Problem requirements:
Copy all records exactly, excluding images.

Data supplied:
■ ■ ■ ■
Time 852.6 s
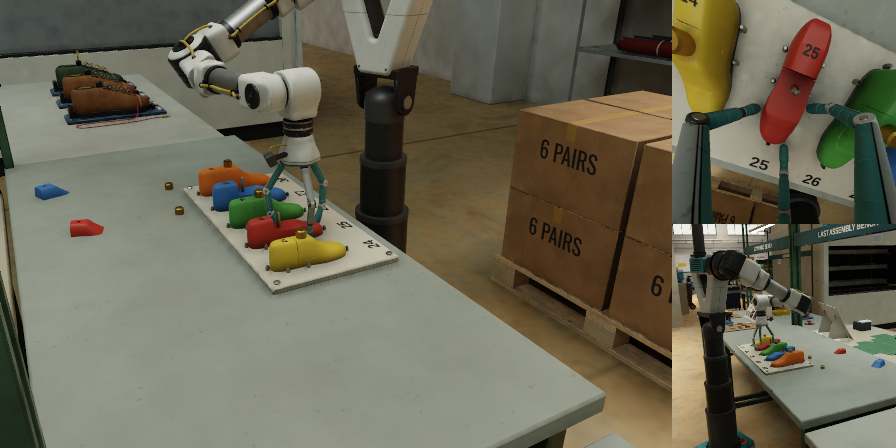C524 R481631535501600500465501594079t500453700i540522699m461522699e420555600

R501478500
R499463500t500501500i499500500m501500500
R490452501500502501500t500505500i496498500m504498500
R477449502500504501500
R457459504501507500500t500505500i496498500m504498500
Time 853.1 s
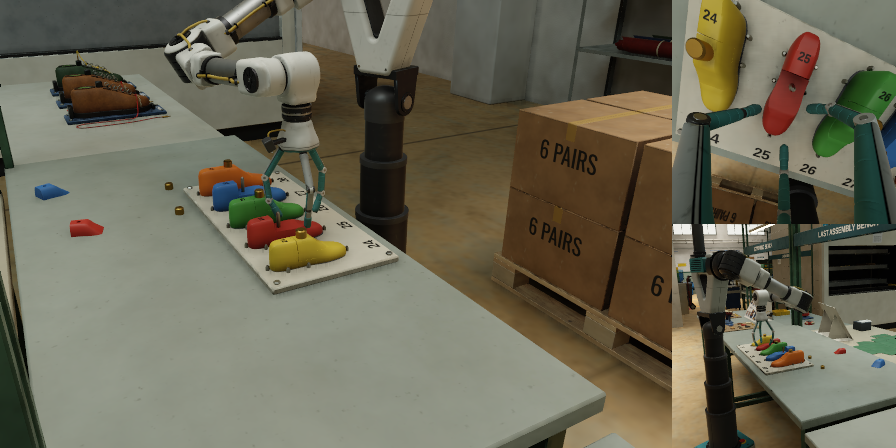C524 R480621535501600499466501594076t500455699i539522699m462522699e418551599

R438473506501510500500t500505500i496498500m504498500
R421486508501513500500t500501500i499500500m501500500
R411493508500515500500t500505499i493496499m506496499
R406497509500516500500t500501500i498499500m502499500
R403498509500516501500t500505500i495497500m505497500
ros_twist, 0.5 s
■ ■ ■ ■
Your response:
Time 852.6 s
C524 R481631535501600500465501594079t500453700i540522699m461522699e420555600

R501478500
R499463500t500501500i499500500m501500500
R490452501500502501500t500505500i496498500m504498500
R477449502500504501500
R457459504501507500500t500505500i496498500m504498500
Time 853.1 s
C524 R480621535501600499466501594076t500455699i539522699m462522699e418551599

R438473506501510500500t500505500i496498500m504498500
R421486508501513500500t500501500i499500500m501500500
R411493508500515500500t500505499i493496499m506496499
R406497509500516500500t500501500i498499500m502499500
R403498509500516501500t500505500i495497500m505497500
ros_twist, 0.5 s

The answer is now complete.